Now, when the socket goes down like this, two things happen: its readyState changes, and its close event fires. Problem is, sometimes you'll detect one before the other.

  1. If the close event fires before we detect a change in the readyState, we're good. The onClose handler will increment the _rpcWebsocketGeneration and the state machine will abandon processing.
  2. If the readyState is detected not to be OPEN before the close event fires, we're in trouble. The exception will be caught, but the state machine will immediately try to set the subscription up again. The fact that it tries to set the subscription back up is not, in itself, the problem. It's that it tries to set it up synchronously. The synchronous nature of the loop blocks the onClose handler from being able to work. Because the onClose handler never fires, the state machine never becomes aware that the socket is dead. That's the problem.

Some possible solutions:

  1. Make the state machine yield the main thread on exceptions. This breathing room will allow asynchronous events from the socket to be handled, righting the internal state of the state machine. Not great. Adds asynchronicity to an already complex system.
  2. Enable the state machine to infer, from the error, that the socket has died, and reset its own socket-related state.

I have a few half-baked implementations of this on the go. Give me some time to find the best one.

steveluscher commented 1 year ago

I'm pretty sure that https://github.com/elpheria/rpc-websockets/pull/138 fixes the source of corruption of the subscriptions state machine here.

dfl-zeke commented 1 year ago

@steveluscher I understand, that 20K subscription is not a normal thing to have, but I get it on 500 subscriptions sometimes and it's annoying. If I have too many subs, then okay, I can understand that host can limit me and give me error on the call, but do not crash the program.

steveluscher commented 1 year ago

Yeah, I doubt it has anything to do with the number of subscriptions. It probably has everything to do with which box the load balancer shunts you to, and how many open subscriptions it currently has.

grabbou commented 1 year ago

To me, it happens pretty much all the time I try to wait for a transaction results. I think it has to do with React Native and the way it handles web sockets. I still didn't have time to provide a reproduction because for me, the workaround I pasted here temporarily fixes the problem (but introduces other side effects, so not really production ready lol).

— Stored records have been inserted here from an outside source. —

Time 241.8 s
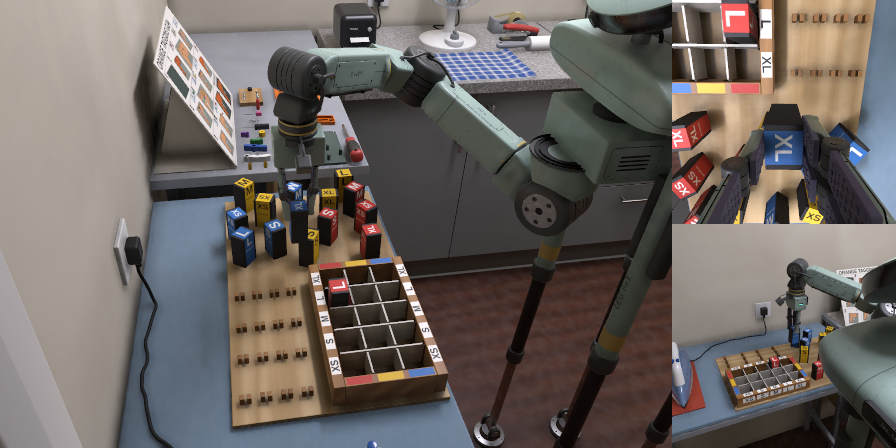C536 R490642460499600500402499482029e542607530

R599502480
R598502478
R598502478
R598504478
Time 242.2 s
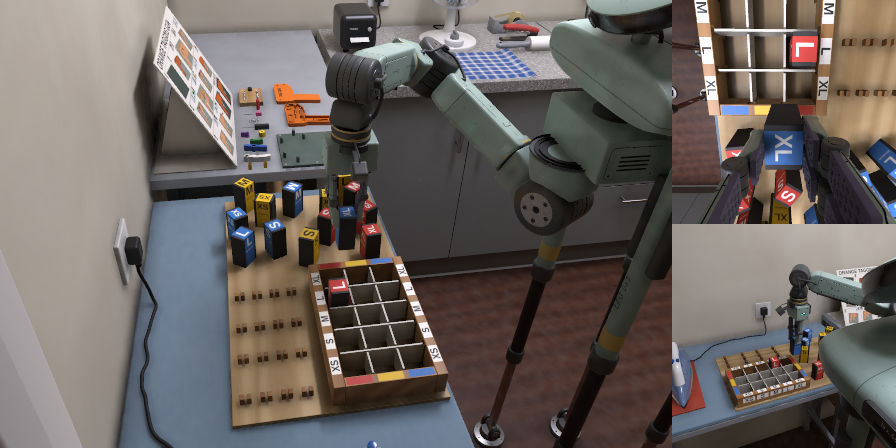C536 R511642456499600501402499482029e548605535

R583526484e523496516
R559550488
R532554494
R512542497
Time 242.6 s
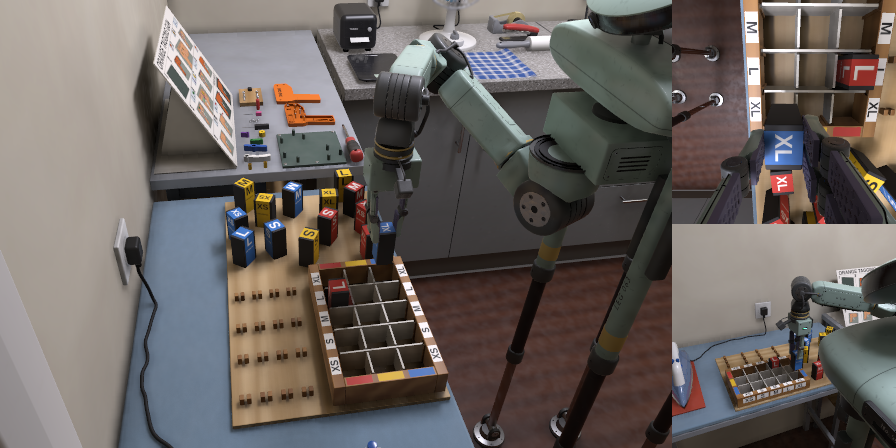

I will try to provide a reproduction soon, but maybe that helps too. I see you also posted another PR, so I will wait till its shipped to double check.

Meanwhile, @steveluscher, how do you feel about https://github.com/solana-labs/solana/pull/29195 in general? If that didn't fix the original error, do you still consider it a valid improvement or you'd say it's something that could be reverted? I left some comments here: https://github.com/solana-labs/solana/pull/29195#issuecomment-1427551590

github-actions[bot] commented 1 year ago

:tada: This issue has been resolved in version 1.73.3 :tada:

The release is available on:

Your semantic-release bot :package::rocket:

steveluscher commented 1 year ago

Try @solana/web3.js@1.73.3.

steveluscher commented 1 year ago

@dfl-zeke, I upgraded your repro repo to 1.73.3 and can no longer kill it.

github-actions[bot] commented 1 year ago

Because there has been no activity on this issue for 7 days since it was closed, it has been automatically locked. Please open a new issue if it requires a follow up.